In a generalized linear model (GLM), the goal is to estimate a d-dimensional signal x from an n-dimensional observation of the form f(Ax, w), where A is a design matrix and w is a noise vector. Well-known examples of GLMs include phase retrieval, 1-bit compressed sensing, and logistic regression. We focus on the high-dimensional setting in which both the number of measurements n and the signal dimension d diverge, with their ratio tending to a fixed constant.

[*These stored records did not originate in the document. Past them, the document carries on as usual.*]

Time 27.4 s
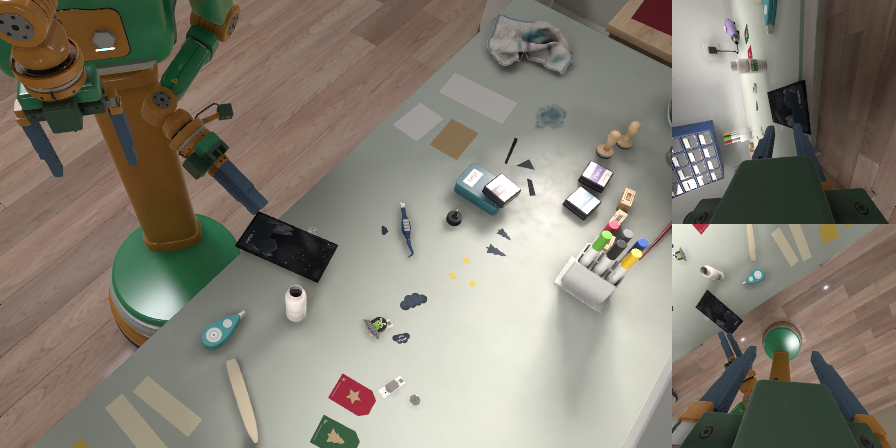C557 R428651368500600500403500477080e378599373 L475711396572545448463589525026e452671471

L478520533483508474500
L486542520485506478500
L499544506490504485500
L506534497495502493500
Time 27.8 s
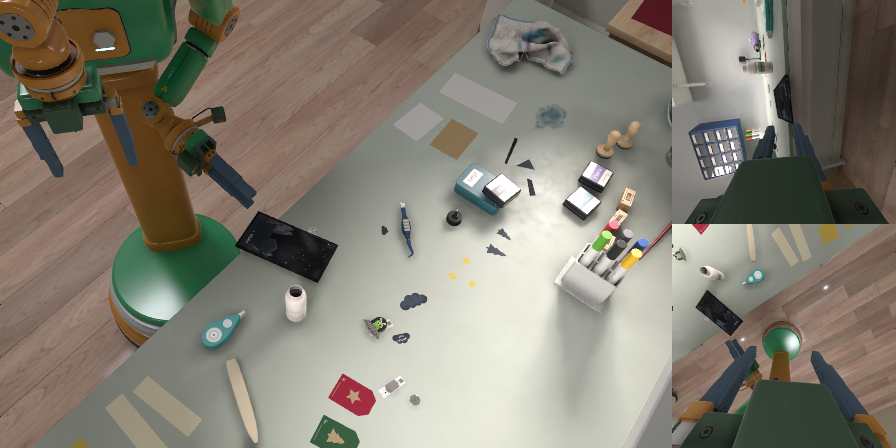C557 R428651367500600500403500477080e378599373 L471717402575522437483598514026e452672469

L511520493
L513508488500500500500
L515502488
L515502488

Linear and spectral methods are two popular solutions to obtain an initial estimate, which can also be used as a warm start for other algorithms. In particular, the linear estimator is a data-dependent linear combination of the columns of the design matrix, and its analysis is quite simple; the spectral estimator is the principal eigenvector of a data-dependent matrix, whose spectrum exhibits a phase transition. In this talk, I will first analyze the spectral method and prove that it leads to the information-theoretically optimal threshold for weak recovery in phase retrieval. Second, I will show how to optimally combine the linear and spectral estimators. Finally, I will consider estimators based on approximate message passing (AMP) and prove how to initialize them with the spectral method.

Based on joint work with Andrea Montanari, Christos Thrampoulidis and Ramji Venkataraman [https://arxiv.org/abs/1708.05932, https://arxiv.org/abs/2008.03326, https://arxiv.org/abs/2010.03460].